Something I also miss: threaded conversations were the norm. Yes, in microblogging! Some of the most intense and interesting conversations about free software philosophy and licensing happened in threads that shot way off to the edge of the page

@cwebber Carl and I have been known to go off on extended :oldmanyellsatcloud: rants about how dial-up BBS software had better thread handling than modern forums and such.

I have occasionally debated about just writing something that will shove everything into QWK packets. Long live yarn: vex.net/~x/yirx/

@gamehawk @cwebber

you (Karen C) are spot on

in the old days there were First Class and Telefinder

They were BBS systems that used to run on Macintoshes (before MacOsX)

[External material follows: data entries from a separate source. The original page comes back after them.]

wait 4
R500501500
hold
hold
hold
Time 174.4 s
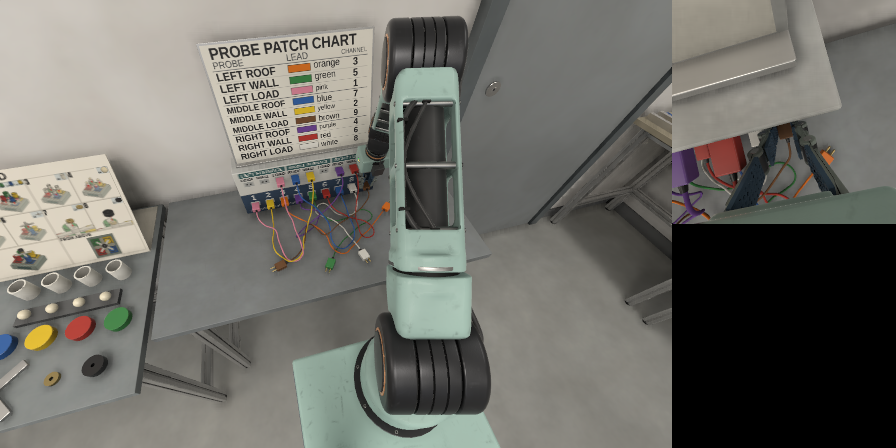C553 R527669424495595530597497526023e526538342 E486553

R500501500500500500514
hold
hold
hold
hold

They could run embedded in a GUI only, as it should be

They were waaay better than anything I see today

The freedom number 1 (to run the program) was absolutely guaranteed

And @nightpool this is a screenshot of MacSoup, an email and newgroups client back then

Now tose are threaded conversations !
google.com/search?q=macsoup&cl:

@catonano @gamehawk @nightpool Many email clients do a good job, especially mu4e and gnus en.wikipedia.org/wiki/File:Gnu

I've thought about adding an activitypub method for gnus. That would be a heck of an entertaining thing to have.

@cwebber @gamehawk @nightpool

maybe they do a good job but making them run is a challenge

Eudora was an icon: you clicked it and the window popped up

They may grant the freedoms number 2, 3 and 4 but the freedom number 1 (to run the program) is severely restricted !!

at the time using an email client didn't require to be a system administrator !

@catonano Do you have a list of these freedoms that you keep referring to by numbers? Are the numbers well established/known? I tried googling for them with GNU but didn't find a relevant list, but I might've searched the wrong thing.